Ex B) Blanketing the selectable objects in a “nav mesh” to smoothly move the torch over.
Ex C) Keyboard and Mouse aim target movement using raycasting.
Ex D) Controller aim target movement using a spline.
- If we have successfully moved the aim target the current actor will leave their idle state and begin aiming. Here is where Final IK does a lot of the work with it’s Aim IK component to aim the torch itself and rotate the character as necessary. Based on the scene two actors may be controllable, we check as we’re aiming the torch which side of the scene we are on and swap actors if necessary.
Swapping between actors based on torch position.
- The prominent actor’s Trigger Sensor component is subscribed to detect GameObjects with the “Selectable” tag that enter/exit the FOV Collider. When a selectable enters the torch’s FOV, focusing will begin after a brief delay to allow the player to “confirm” their selection. If a selectable exits the torch’s FOV before focusing is complete the focus will be canceled.
Detecting and focusing on selectables in the scene.
- With accessibility in mind I made it so selectables can also be focused on by using the Up and Down arrow keys. This takes priority over aiming the torch manually.
Aiming by locking on to targets instead of manually controlling the torch.
- Upon focusing on a selectable object, player control is revoked and the torch locks on to a predetermined point on the selectable to ensure consistent lighting when we zoom in with the camera. At this point our scripting solution (Fungus) will take priority over the aim system and handle stuff like camera transitions and dialogue.
A simple flowchart block which sets that the selectable has been focused on before returning control to player.
Commented source code for the torch prototype can be found here.
Je and Ju get their own dialogue feeds on either side of the screen, so that their dialogue holds equal weight. They are the only characters in the game and we explore the ship through their eyes. Dialogue teaches us about Je and Ju’s relationship and how it is being changed by their journey. Player has branching dialogue choices to choose from, either choosing Je or Ju’s lines. Whose lines the player has control over alternates from scene to scene.
Some dialogue choices will be locked from the player. These will be visible to the player, but crossed out with a strikethrough, in order to communicate that the character is either thinking it, but unable to say it, or that it is something that they are incapable of saying. These choices are unlocked/locked by failing/succeeding at skill checks.
Lastly, the ship’s AIs communicate with Je and Ju through pop-up boxes that can appear anywhere on the screen.
Character Stats and Skill Checks
Je and Ju, both have hidden stats which have an effect on the things they are capable of doing or saying. Doing or saying certain things will also change these stats. Having a high or low stat isn’t intrinsically good or bad.
Skill checks are a hidden “dice roll” mechanic whose main purpose is to lock or unlock dialogue choices for the player. Checks are calculated using two random numbers, plus or minus a relevant character stat. Checks may also be used to see if a character can perform a certain action; hacking, sleight of hand, an act of athleticism and so on...
In another case skill checks might be used to determine when a grand room scene ends. Perhaps a character fails a check, gets nervous and decides to move on. Or the character succeeds another check, is curious and wants to see what more they can find.
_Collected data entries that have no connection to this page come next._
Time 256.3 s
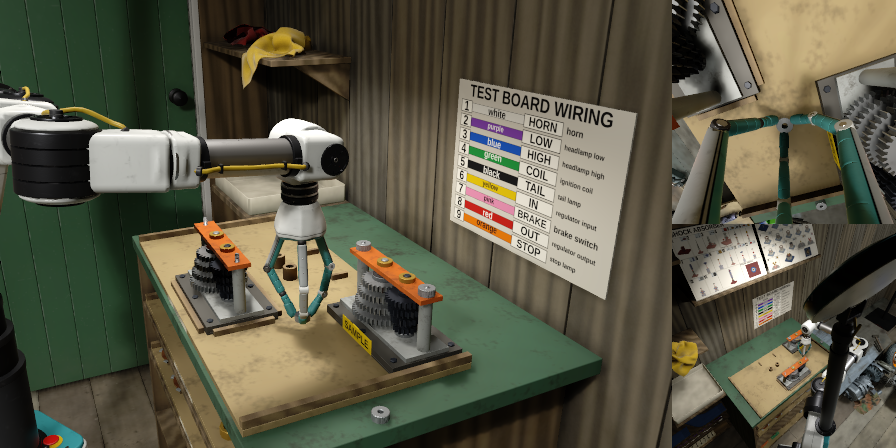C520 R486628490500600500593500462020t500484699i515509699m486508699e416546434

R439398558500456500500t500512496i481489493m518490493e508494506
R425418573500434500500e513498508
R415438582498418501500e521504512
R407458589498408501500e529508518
Game accessibility is something that’s near and dear to my heart so upon embarking on this project we are agreed to put accessibility first in our designs instead of hacking it in near the end of the dev cycle/post release. The dialogue system features the ability to switch between 3 predefined font sizes, a dyslexic font, and different accent colors for dialogue choices. I hope to integrate screen reader support like we did for No Longer Home’s accessibility update later in the development process.